Weight loss will also be harder for those who gained most of their weight during the first 20 weeks, rather than the second when it’s most needed by the rapidly growing baby. Increasing age and number of pregnancies are among other factors which contribute to the extra weight’s stubbornness to shift. However it goes, it won’t disappear overnight; it can be 9-12 months before that extra weight is lost.
The experiences of top celebrity mothers, seemingly able to shed weight instantly, don’t reflect the norm, and may well not be good for them. This is certainly not the time for dieting. A new mother needs all the nourishment she can obtain to fuel her demanding lifestyle and the needs of her growing baby.
Severe food restriction will deprive a mother of much-needed energy and essential vitamins and minerals. Quality, not quantity, is important now, with some activity to help burn off any extra kilojoules.
- While you are pregnant, aim for quality not quantity. Your food needs to be twice as nutritious, not twice as much.
- Stay active. Many women find swimming a good activity as pregnancy progresses, being low-impact as well as beneficial.
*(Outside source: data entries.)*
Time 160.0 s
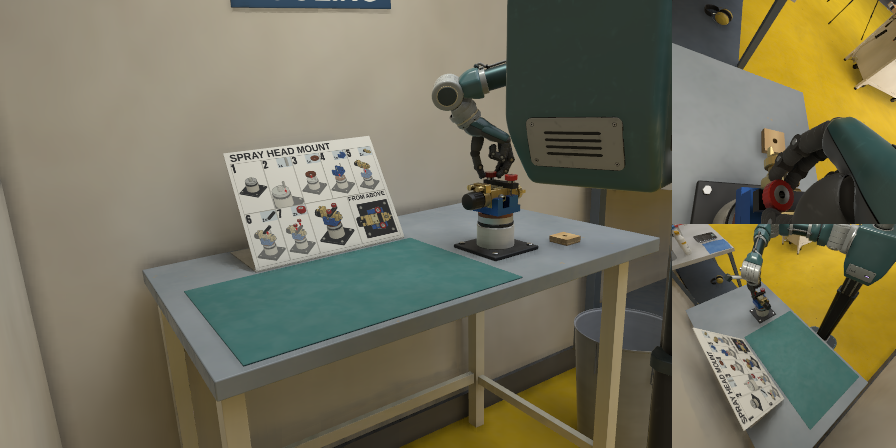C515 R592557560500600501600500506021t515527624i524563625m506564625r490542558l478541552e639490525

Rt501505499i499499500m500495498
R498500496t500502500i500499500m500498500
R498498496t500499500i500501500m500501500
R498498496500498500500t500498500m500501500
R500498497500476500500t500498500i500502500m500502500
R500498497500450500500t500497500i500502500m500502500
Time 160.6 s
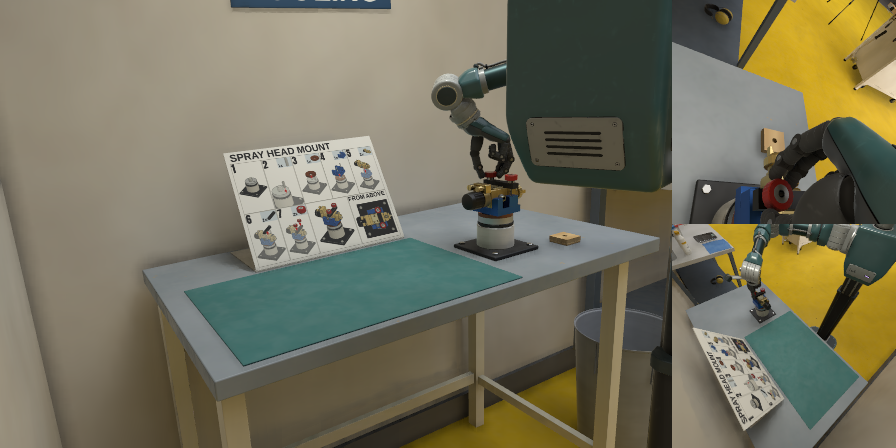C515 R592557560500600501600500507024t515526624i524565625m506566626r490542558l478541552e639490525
- Once your baby arrives, try keeping easy meal options in the freezer or pantry. Individual portions of meat and fish, plus packets of frozen veg in the freezer make a quick, effortless meal together with pantry stalwarts such as pasta or rice.
- Beware of confusing hunger and thirst. If you are breastfeeding, you will need to drink plenty, so keep a jug of water to hand.
- Taking your baby out for a walk is a good workout for you, particularly pushing a buggy, and often helps a restless baby sleep.